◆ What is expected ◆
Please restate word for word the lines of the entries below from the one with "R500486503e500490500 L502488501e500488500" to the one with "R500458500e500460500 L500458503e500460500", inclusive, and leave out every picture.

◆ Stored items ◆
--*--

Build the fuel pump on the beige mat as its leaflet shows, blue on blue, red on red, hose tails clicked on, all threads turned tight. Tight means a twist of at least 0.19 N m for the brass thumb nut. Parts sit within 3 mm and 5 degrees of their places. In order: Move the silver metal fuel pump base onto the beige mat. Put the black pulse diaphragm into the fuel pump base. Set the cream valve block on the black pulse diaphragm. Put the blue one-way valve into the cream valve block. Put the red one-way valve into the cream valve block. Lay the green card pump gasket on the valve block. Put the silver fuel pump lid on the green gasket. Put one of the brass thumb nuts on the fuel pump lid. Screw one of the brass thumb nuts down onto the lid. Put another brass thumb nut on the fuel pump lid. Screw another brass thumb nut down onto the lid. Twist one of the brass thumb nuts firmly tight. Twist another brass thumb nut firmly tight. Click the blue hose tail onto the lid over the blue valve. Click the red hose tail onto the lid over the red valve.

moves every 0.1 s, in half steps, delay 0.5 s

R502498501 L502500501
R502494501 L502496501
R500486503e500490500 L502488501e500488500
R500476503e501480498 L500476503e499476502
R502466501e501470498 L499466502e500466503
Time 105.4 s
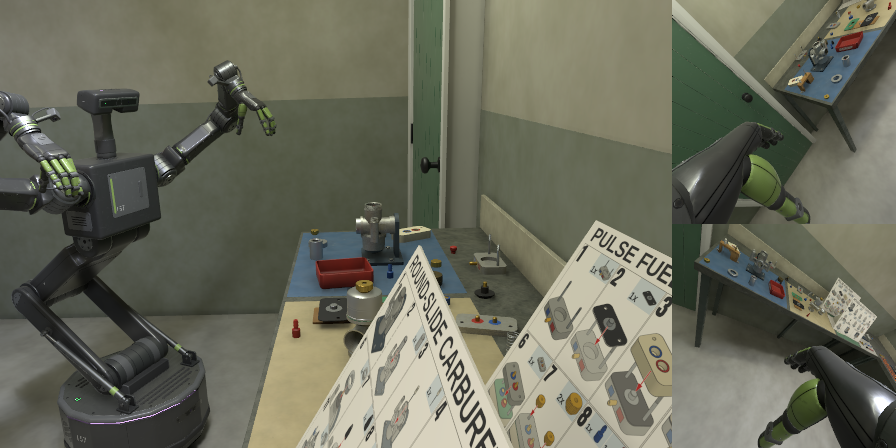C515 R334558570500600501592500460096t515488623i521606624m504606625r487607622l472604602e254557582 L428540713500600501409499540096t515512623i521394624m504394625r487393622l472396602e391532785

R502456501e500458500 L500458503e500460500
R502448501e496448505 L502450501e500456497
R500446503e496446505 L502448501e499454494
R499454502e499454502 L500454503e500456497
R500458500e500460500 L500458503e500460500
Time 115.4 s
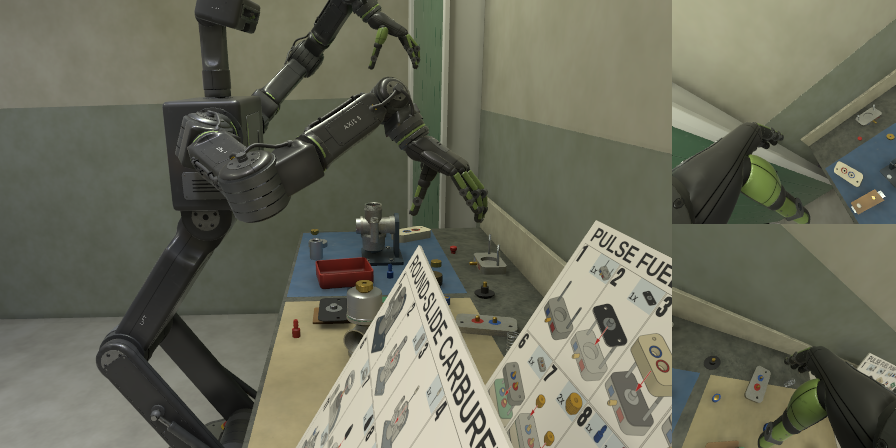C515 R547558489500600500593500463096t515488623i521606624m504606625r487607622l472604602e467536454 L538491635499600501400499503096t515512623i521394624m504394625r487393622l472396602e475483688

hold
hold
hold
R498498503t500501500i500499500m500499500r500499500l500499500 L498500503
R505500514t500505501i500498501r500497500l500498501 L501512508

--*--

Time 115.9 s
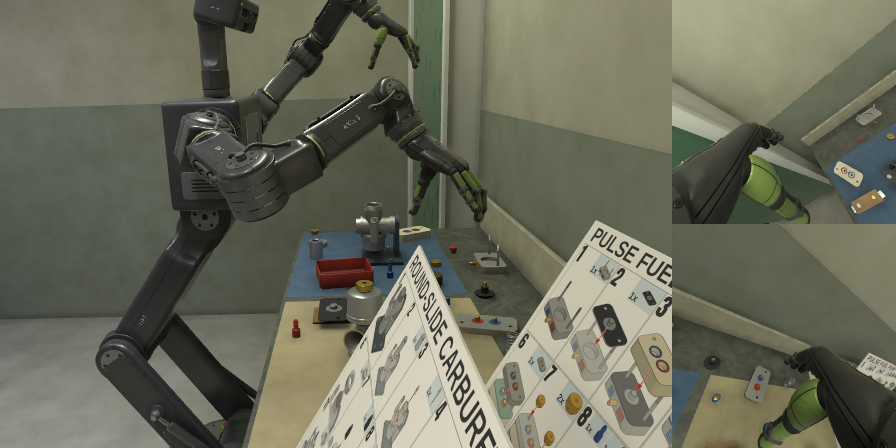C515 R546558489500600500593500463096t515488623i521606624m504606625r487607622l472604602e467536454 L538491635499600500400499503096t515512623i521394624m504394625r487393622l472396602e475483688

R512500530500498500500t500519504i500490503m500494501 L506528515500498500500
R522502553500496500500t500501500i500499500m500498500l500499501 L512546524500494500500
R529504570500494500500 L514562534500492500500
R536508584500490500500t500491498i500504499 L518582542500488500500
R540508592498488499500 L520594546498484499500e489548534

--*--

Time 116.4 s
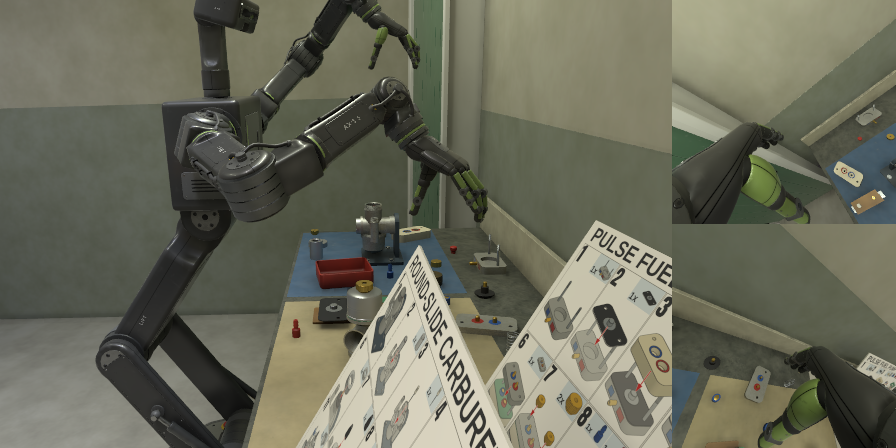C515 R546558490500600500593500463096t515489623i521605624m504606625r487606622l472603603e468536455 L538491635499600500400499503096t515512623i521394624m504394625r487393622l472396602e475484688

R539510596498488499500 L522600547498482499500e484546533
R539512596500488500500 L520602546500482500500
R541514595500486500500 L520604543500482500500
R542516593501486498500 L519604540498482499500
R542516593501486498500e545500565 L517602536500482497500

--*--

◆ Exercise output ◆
R500486503e500490500 L502488501e500488500
R500476503e501480498 L500476503e499476502
R502466501e501470498 L499466502e500466503
Time 105.4 s
C515 R334558570500600501592500460096t515488623i521606624m504606625r487607622l472604602e254557582 L428540713500600501409499540096t515512623i521394624m504394625r487393622l472396602e391532785

R502456501e500458500 L500458503e500460500
R502448501e496448505 L502450501e500456497
R500446503e496446505 L502448501e499454494
R499454502e499454502 L500454503e500456497
R500458500e500460500 L500458503e500460500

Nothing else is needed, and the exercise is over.